Еще один протокол. Показания шофера такси.
«Я, водитель такси № 24–23, Иван Тихонович Загоруйко, подал машину к дому № 18 по улице Тополевской в воскресенье в четыре часа. Клиент, уже предупрежденный диспетчером по телефону, сказал, что будет ждать такси на улице. Я прибыл на место ровно в четыре часа. Клиента не было видно, а из форточки валил дым…»
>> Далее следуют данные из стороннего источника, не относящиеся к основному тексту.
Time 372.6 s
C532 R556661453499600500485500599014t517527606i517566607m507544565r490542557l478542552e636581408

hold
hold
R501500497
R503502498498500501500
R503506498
«А из форточки валил дым», — подумал Шухов. Выходит, что Назаров обманывал Мокееву в этой истории с поездами. Но зачем отдал ей семь тысяч? Или Мокеева сейчас обманывает Шухова? Но не верится этому, не может Мокеева обманывать. Весь опыт следователя протестует против такого предположения. И тут же ему приходит в голову другая мысль. Опыт. А что такое, в сущности, опыт? Каждый из нас накапливает свой личный жизненный опыт. Мы опираемся на него, действуем сообразно с ним, поучаем других, исходя из собственного опыта, которым гордимся, как хорошо подогнанной одеждой. Мы несем багаж своего опыта по жизни, пополняем его. А бывает, и останавливаемся. Считаем, что хватит. И тут мы становимся нетерпимыми к чужому мнению: оно кажется нам неверным, потому что противоречит нашему. Мы перестаем мыслить, начинаем мешать окружающим, а думаем, что они мешают нам. Полезный груз опыта превращается в гири, которые только оттягивают руки. Грош цена опыту следователя, если сейчас Шухов ошибается в Мокеевой. Конечно, она не убийца. У нее есть алиби. Он даже готов поверить, что Назаров сам вручил ей семь тысяч рублей. Что подтверждает ее слова? Бесспорное алиби: Кожохин выяснил, что она ушла из дома, когда Назаров был еще жив. Для того чтобы вернуться, у нее не было времени. Без четверти четыре Мокеева была у себя на квартире. Деньги были у нее.
Стоп! А если не у нее? Если ей отдал эти деньги кто-то другой? Мог убийца вручить ей деньги на вокзале? Да, это могло быть. И тогда вся история выглядит иначе.
Билета до Курска не было вообще.
Назаров продал дом, собрался ехать в Сочи. Мокеевой он никаких денег не давал. И вся игра. Мокеева — эпизод в жизни Назарова. Он ей сказал «адью». А она захотела воспользоваться деньгами. Последняя ночь. Ссора. Назаров курит, нервничает. Мокеева уходит рано. У нее уже все задумано. После ее ухода в квартиру к Назарову входит убийца. Удар ножа. Хотя нет. Без четверти четыре Назаров еще жив, укладывает чемодан, разговаривает по телефону. Значит, убийца пришел без десяти четыре, убил Назарова, забрал деньги и поджег дом. Конечно, он не знал о такси. Иначе поджог теряет смысл. Все укладывается в версию? Кажется, все, если отбросить старика Комарова… Если отбросить…
Значит, побоку психологические нюансы? А если Мокеева говорит правду? Если на самом деле был билет до Курска? Кстати, и Комарову Назаров сообщал о том, что освободит дом в понедельник. Комарову тоже верить нельзя? Но ведь не могли же сговориться Комаров с Мокеевой! Уж очень неправдоподобно выглядело такое предположение.